Tim Smit
Dream Big or Else
Tim Smit is best known as the man behind the astonishing environmental attractions The Eden Project and The Lost Gardens of Heligan. His unique vision and boundless ambition have transformed neglected spaces into some of the most successful tourist sites in the UK.
But the last thing Smit would like to be called is an entrepreneur. Having first found hollow success in the music industry as a songwriter and producer, he only discovered his true calling in his late thirties. Even now, despite earning himself worldwide acclaim, as well as a knighthood, Smit remains a maverick and a stubborn outsider.
As both a stanch capitalist and an environmentalist, Smit is something of an anomaly. Perhaps this is why he views traditional systems of business and governance with scepticism and distain, preferring to get things done in his own unconventional way.

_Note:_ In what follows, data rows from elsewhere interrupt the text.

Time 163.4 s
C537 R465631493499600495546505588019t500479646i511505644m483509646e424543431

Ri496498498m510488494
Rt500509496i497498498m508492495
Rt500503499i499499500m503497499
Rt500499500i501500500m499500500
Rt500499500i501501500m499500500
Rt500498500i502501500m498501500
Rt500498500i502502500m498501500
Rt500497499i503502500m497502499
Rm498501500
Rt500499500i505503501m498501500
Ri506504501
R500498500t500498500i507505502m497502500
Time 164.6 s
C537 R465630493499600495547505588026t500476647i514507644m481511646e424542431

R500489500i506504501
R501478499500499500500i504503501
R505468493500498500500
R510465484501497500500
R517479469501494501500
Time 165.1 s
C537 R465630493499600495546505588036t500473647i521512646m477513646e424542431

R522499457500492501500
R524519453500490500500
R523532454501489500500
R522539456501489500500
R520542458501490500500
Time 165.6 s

He is by his own omission an optimistic gambler, relying always on his intuition and his remarkable ability to persuade others to take risks with his ideas.
Ultimately Smit is someone who cares deeply about the world and believes in the redemptive power of his work to educate, astound, and inspire the human race to rise heroically to the challenges we face as a species.
Eden Project, Cornwall
So let’s start by talking about how you made the leap from being one of the biggest music stars in France back in the 80s, to being one of Britain’s most famous environmentalists. You’ve talked before about walking away from the success you were experiencing and feeling at your lowest point ever. What was going on for you at that time?

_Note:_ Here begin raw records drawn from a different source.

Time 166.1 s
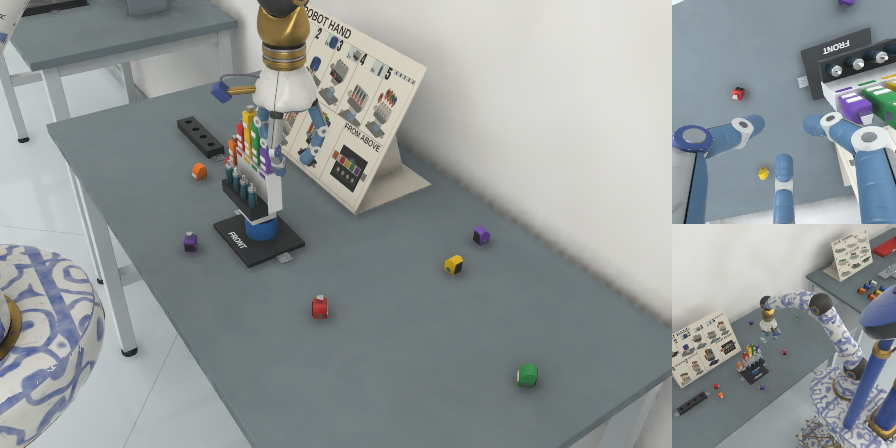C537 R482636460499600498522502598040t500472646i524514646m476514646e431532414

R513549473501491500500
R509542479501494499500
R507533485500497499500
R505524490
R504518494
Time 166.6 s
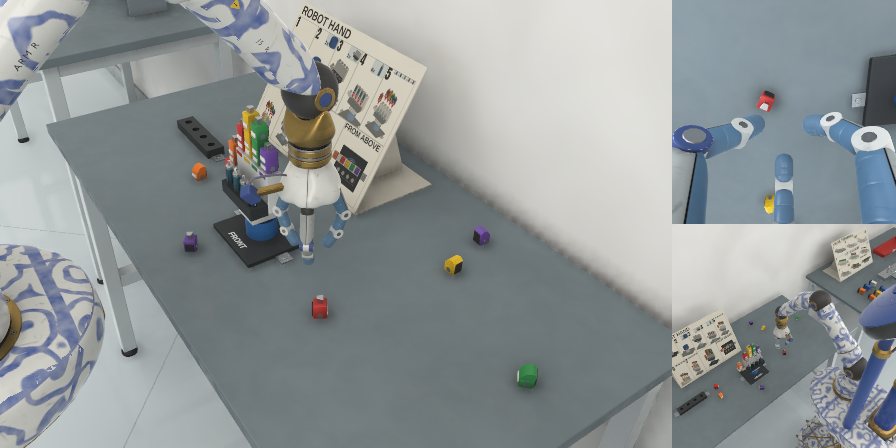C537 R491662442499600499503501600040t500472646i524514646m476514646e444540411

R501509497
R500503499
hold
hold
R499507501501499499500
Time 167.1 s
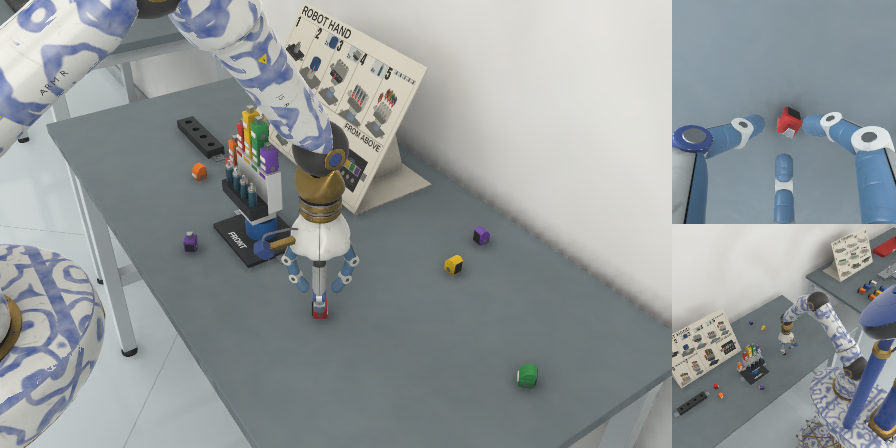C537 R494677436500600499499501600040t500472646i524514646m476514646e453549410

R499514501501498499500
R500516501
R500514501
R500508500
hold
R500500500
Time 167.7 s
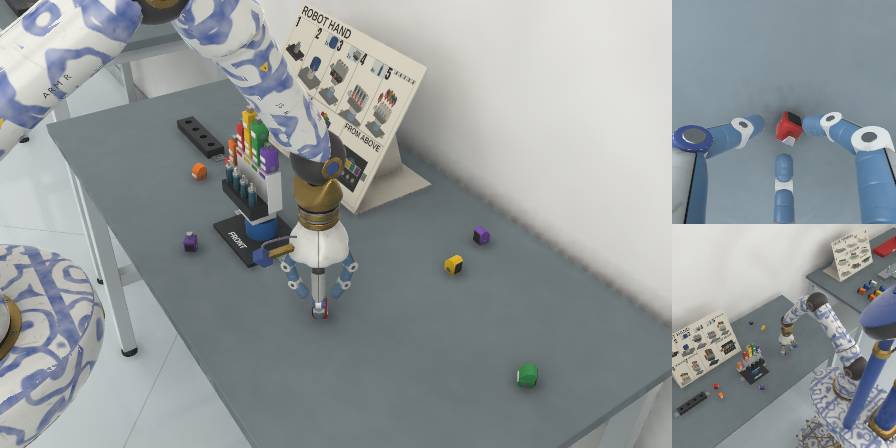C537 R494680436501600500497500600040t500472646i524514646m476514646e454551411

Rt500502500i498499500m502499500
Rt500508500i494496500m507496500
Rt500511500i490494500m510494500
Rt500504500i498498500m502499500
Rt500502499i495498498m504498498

That’s a very interesting question because I’m never sure with questions like that whether one can answer honestly. Humans, especially men, seem to have an ability to write their histories backwards and shape it into something that makes sense.
I formed a band with my fiend Charlie at university and the thing that struck me most after we went to London to become jobbing song writers was that there was something happening that I didn’t like. I couldn’t tell you what it was. It was only later that I realised what it was and that’s why I was saying about honesty being a problem.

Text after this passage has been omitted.